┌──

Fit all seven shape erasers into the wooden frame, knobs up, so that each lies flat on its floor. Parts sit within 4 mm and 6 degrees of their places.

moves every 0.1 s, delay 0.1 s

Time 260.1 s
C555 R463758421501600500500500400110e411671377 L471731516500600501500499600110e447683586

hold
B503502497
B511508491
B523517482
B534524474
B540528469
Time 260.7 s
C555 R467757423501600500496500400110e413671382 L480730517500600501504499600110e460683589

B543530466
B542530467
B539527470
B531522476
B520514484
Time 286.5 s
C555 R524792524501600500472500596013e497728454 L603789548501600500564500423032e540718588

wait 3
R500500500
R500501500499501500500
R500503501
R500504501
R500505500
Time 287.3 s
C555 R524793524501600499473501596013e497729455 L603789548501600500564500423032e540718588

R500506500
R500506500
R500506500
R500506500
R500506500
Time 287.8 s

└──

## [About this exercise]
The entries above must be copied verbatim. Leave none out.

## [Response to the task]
Fit all seven shape erasers into the wooden frame, knobs up, so that each lies flat on its floor. Parts sit within 4 mm and 6 degrees of their places.

moves every 0.1 s, delay 0.1 s

Time 260.1 s
C555 R463758421501600500500500400110e411671377 L471731516500600501500499600110e447683586

hold
B503502497
B511508491
B523517482
B534524474
B540528469
Time 260.7 s
C555 R467757423501600500496500400110e413671382 L480730517500600501504499600110e460683589

B543530466
B542530467
B539527470
B531522476
B520514484
Time 286.5 s
C555 R524792524501600500472500596013e497728454 L603789548501600500564500423032e540718588

wait 3
R500500500
R500501500499501500500
R500503501
R500504501
R500505500
Time 287.3 s
C555 R524793524501600499473501596013e497729455 L603789548501600500564500423032e540718588

R500506500
R500506500
R500506500
R500506500
R500506500
Time 287.8 s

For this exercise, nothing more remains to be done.